Die schönen Künste, Kult/ur/räume
"Die Wahrnehmung von Kulturräumen im eigenen Land und deren Darstellungsweise in Kunstfotografien stehen im Mittelpunkt der Ausstellung/Publikation Kult/ur/räume. Dazu wurden zwölf chinesische und zwölf österreichische FotografInnen eingeladen, ihre persönliche Definition zu diesem Thema über ihre Arbeiten wiederzugeben." (Aus Kult/ur/räume)
Die schönen Künste thematisiert die mögliche Omnipräsenz von Kunst und Kultur unabhängig von (Kultur-) Raum und Zeit. In vier Fotos werden die vier großen Ausdrucksformen der "Schönen Künste" Literatur, Musik, darstellende und bildende Kunst - repräsentativ verkörpert durch eine Schriftstellerin, einen Cellisten, eine Tänzerin sowie durch einen Maler - an für normale Begriffe ungewöhnlichen Orten dargestellt. (Die Fotoarbeit ist aufgrund des fehlenden Malers (noch) unvollendet.)
Dabei wurde versucht, einen größtmöglichen Kontrast zwischen der künstlerischen Tätigkeit und dem für diese Tätigkeit gewählten Raum herzustellen.

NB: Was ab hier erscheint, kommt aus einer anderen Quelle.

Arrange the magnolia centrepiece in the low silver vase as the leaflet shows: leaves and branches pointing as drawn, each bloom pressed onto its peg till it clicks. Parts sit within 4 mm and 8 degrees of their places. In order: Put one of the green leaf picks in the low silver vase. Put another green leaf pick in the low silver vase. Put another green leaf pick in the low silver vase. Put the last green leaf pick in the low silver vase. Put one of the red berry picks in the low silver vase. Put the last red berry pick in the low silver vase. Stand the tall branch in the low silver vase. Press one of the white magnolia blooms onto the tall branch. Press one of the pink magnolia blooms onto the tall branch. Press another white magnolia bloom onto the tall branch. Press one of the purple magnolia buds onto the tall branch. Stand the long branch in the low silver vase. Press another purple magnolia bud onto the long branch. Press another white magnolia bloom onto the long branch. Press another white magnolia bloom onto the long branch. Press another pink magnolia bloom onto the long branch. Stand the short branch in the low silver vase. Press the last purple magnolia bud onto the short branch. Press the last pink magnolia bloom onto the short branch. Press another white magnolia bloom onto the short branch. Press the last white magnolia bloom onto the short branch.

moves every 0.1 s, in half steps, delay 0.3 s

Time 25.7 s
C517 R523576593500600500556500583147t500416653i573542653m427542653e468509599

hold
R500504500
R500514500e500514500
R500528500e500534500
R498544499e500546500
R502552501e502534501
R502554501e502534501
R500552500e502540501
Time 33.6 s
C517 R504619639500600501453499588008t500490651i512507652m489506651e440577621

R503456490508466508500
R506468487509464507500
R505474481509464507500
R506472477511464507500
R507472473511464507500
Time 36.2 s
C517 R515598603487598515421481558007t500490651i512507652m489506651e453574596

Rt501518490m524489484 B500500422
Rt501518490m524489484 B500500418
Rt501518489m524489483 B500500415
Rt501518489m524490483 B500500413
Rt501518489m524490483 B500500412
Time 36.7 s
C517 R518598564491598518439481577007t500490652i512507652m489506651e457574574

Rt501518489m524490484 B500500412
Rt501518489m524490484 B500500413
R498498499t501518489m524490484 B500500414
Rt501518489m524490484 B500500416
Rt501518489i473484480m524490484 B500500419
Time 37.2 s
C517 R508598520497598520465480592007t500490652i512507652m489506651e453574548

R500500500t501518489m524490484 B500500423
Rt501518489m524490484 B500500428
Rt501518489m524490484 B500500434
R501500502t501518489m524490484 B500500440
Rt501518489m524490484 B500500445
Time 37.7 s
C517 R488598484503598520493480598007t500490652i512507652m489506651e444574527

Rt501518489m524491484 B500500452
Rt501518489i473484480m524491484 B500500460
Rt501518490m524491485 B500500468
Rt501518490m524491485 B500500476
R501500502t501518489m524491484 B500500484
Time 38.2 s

So wurden ein schneebedeckter Acker, eine leere Tiefgarage oder etwa ein mit Graffiti beschmiertes und heruntergekommenes Abbruchhaus als "Kunstraum" gewählt. Zur Gewährleistung dieses Kontrasts wurde auf die "klassische" und im allgemeinen Bewusstsein verankerte Ausprägung der jeweiligen Kunstsparte zurückgegriffen.
Ausstellung(en):
Ausstellung im Rahmen der Kult/ur/räume in der Aula der Universität Graz, 2015.
Veröffentlichung(en): Kult/ur/räume, Herausgeberinnen: Maria Valentina Kravanja, Daniela Unger-Ullmann, Wenli Zhang, edition keiper (ISBN: 978-3-902901-57-6)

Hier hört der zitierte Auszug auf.